Structural and functional studies of the alternating access mechanism of secondary active transporters

Abstract

Ziel dieses Projects ist es funktionale und strukturelle Einsichten in den abwechselden Zugriffstransportmechanismus des sekundären aktiven Transporters Mhp1, die Membran Hydantoin Permease-1 aus Microbacterium liquefaciens, der Nukleobasen-cation symporter Familie (NCS-1),zu erlangen. Bisher konnte Mhp1 in drei Konformationen entlang der vermuteten Reaktionskoordinate beobachtet werden(Shimamura et al. 2010). In einem Versuch Mhp1 in zusätzlichen Konformationen einzufangen, wurden verschiedene Mutanten produziert, bei denen Schlüsselaminosäuren der Natrium- und Substrat Bindungstellen verändert wurden. Zunächst wurden Mutanten produziert und charkterisiert, gefolgt von kristallographischen Analysen. Da Mhp1’s Transportmechanismus ein sehr dynamischer Prozess ist, wurden die Einschränkungen eines Kristallgitters umgangen,indem der Mechanismus weiter in Lösung untersucht wurde. Größenausschlusschromatographie in Verbindung mit Kleinwinkelröntgenstreuung wurde verwendet um die konformationelle Homogenität von Mhp1 zu untersuchen. Außerdem wurde ein zweiter Membrantransporter, LeuT aus Aquifex aeolicus, studiert. Die Produktion und Charakterisierung von wild-type LeuT, sowie erste Untersuchungen eines Dreifach-Mutanten für zeitaufgelösten Studien wurden durchgeführt.

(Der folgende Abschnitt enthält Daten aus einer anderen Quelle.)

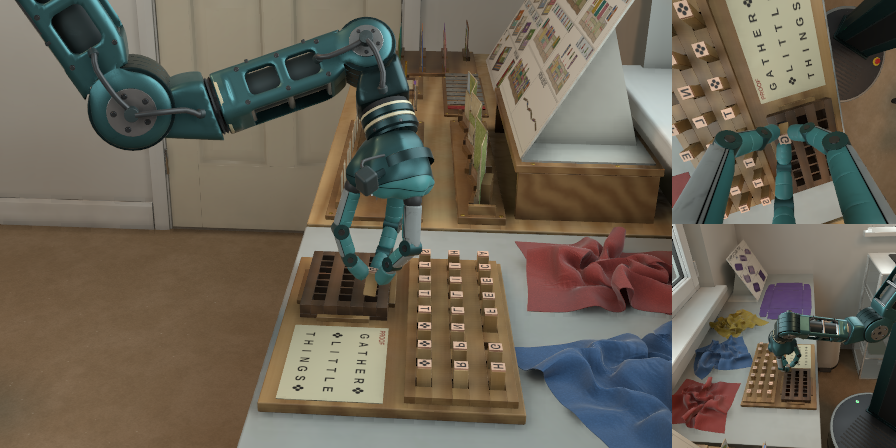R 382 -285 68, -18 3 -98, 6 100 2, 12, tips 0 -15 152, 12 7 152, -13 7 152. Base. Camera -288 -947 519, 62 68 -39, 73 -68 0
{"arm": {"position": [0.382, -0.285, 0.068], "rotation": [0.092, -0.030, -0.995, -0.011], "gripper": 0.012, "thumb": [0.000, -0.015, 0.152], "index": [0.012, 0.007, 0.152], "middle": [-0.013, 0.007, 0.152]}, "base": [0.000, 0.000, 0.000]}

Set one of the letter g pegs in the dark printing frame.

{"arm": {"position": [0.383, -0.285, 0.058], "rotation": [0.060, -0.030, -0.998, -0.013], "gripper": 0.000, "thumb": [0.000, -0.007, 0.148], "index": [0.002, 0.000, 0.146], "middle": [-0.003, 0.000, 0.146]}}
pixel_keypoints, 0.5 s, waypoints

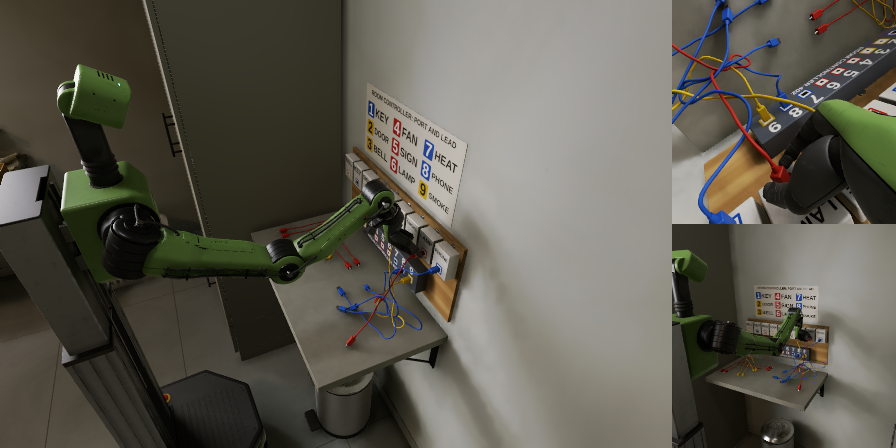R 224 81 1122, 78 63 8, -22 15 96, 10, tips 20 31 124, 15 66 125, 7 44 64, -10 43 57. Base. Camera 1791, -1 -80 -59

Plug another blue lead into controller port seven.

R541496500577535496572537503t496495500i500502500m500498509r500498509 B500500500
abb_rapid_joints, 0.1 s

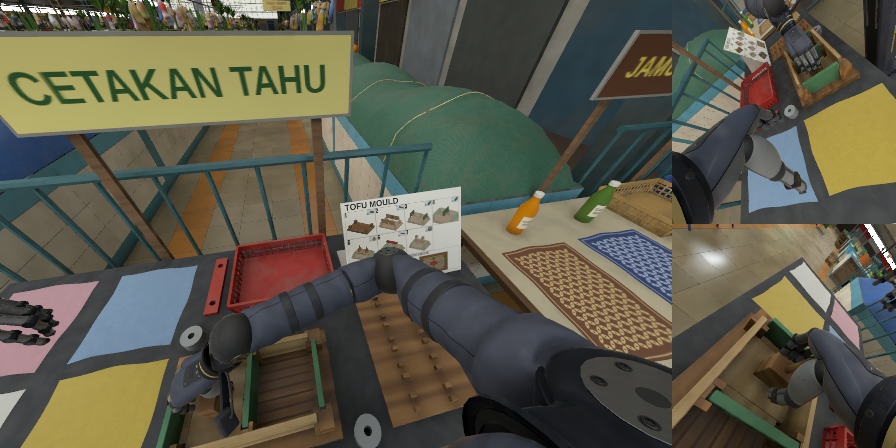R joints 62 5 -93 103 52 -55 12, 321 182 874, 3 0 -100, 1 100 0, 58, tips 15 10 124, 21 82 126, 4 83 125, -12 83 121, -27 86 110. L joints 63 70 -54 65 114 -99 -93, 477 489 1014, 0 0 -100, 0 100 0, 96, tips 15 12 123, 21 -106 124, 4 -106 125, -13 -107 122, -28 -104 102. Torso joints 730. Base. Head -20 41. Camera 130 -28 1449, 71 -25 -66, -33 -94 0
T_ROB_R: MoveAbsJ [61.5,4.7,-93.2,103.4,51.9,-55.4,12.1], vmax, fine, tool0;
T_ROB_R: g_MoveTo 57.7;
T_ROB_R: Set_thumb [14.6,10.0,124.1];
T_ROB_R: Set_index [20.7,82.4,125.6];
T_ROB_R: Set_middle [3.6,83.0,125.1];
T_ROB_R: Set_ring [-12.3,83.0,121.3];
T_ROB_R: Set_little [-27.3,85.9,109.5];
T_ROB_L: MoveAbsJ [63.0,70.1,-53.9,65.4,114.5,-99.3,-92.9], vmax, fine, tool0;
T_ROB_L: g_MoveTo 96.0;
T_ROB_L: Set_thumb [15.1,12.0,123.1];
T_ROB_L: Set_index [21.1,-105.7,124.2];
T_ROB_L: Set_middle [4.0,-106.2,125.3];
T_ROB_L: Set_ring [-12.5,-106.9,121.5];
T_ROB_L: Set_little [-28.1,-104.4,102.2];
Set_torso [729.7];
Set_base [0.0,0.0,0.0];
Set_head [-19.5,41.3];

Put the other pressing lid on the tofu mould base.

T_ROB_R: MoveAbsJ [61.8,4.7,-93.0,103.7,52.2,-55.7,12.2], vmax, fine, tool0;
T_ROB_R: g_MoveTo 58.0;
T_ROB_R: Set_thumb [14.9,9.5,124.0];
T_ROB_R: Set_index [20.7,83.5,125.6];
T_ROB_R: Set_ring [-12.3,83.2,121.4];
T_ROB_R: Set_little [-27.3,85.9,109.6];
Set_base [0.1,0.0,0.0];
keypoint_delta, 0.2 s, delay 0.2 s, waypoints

This project aimed to provide functional and structural insights into the alternating access transport mechanism of the secondary active transporter Mhp1, the membrane hydantoin permease-1, from Microbacterium liquefaciens of the nucleobase-cation symporter family (NCS-1). Mhp1 has already been observed in three conformational states along the putative reaction coordinate (Shimamura et al. 2010). In an attempt to capture Mhp1 in additional conformations several mutants were produced, where key residues of the sodium and binding cavities of Mhp1 were altered. Initially mutants were produced and characterised, followed by crystallographic analysis. As Mhp1’s mechanism of transport is a highly dynamic process, this mechanism was further investigated in solution, to avoid the crystal packing limitations. Size-exclusion chromatography coupled small angle X ray scattering was employed to probe the conformational homogeneity of Mhp1. A second membrane transporter, LeuT from Aquifex aeolicus, was also studied. The production and crystallisation of wild-type LeuT as well as the first studies of a new triplemutant were performed to enable time-resolved studies.